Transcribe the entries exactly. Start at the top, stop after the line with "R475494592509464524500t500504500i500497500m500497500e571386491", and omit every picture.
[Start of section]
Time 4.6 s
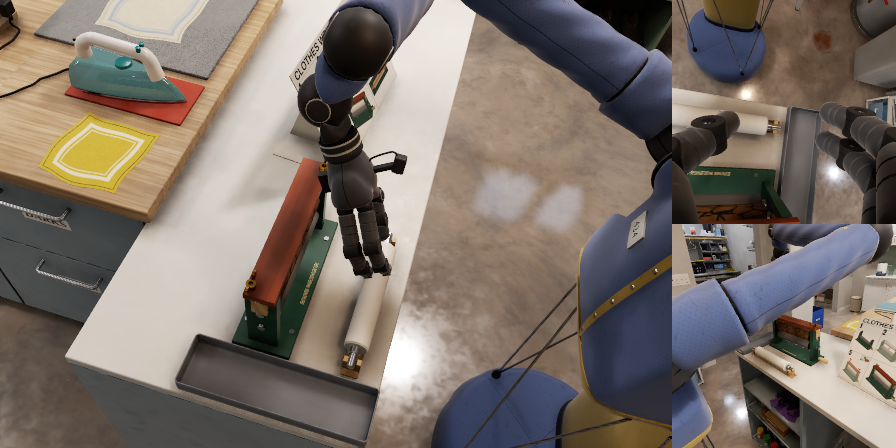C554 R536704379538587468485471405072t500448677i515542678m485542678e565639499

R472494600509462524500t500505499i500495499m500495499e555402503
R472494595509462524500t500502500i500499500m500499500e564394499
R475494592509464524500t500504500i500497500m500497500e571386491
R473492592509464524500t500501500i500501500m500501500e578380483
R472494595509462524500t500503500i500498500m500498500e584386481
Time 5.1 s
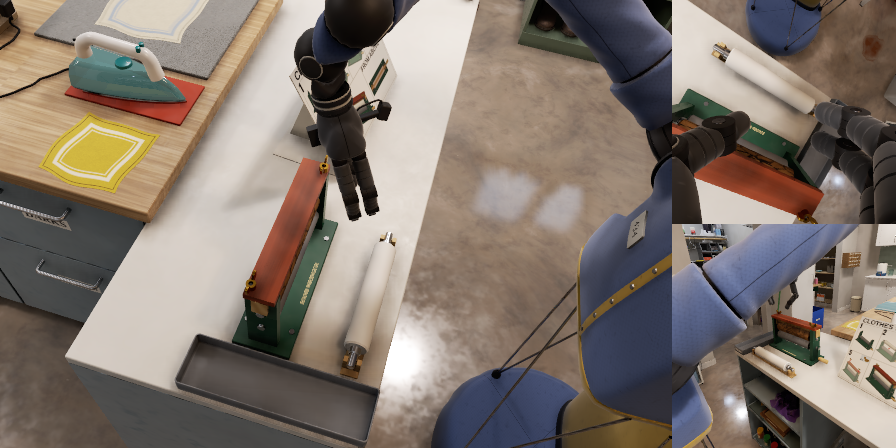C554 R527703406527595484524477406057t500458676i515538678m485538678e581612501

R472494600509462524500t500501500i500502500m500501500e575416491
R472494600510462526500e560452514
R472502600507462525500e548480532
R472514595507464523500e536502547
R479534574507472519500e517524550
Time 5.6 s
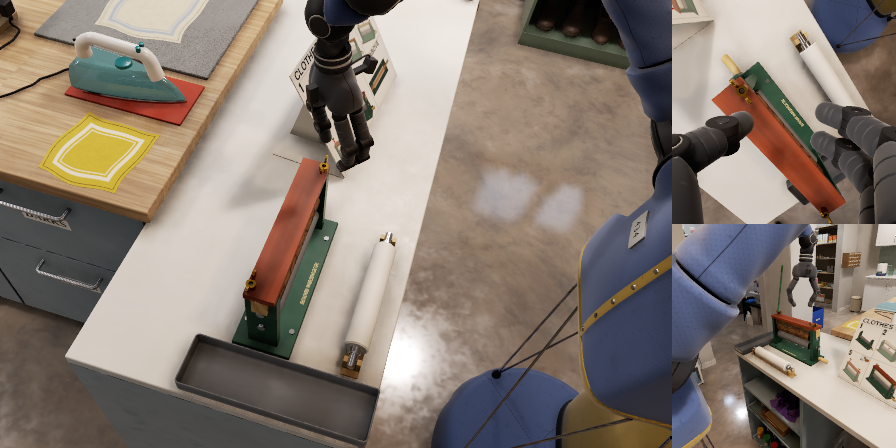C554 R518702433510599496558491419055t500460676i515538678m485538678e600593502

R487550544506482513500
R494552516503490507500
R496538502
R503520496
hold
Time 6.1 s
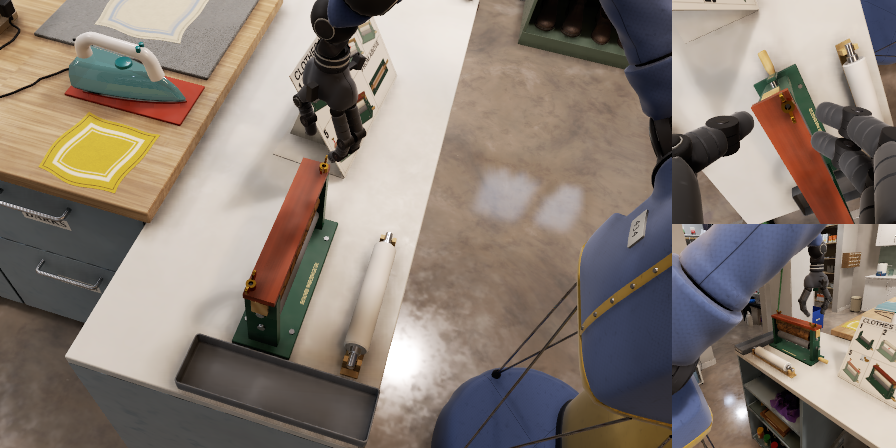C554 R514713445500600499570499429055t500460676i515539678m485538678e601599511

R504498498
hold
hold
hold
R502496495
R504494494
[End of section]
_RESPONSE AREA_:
Time 4.6 s
C554 R536704379538587468485471405072t500448677i515542678m485542678e565639499

R472494600509462524500t500505499i500495499m500495499e555402503
R472494595509462524500t500502500i500499500m500499500e564394499
R475494592509464524500t500504500i500497500m500497500e571386491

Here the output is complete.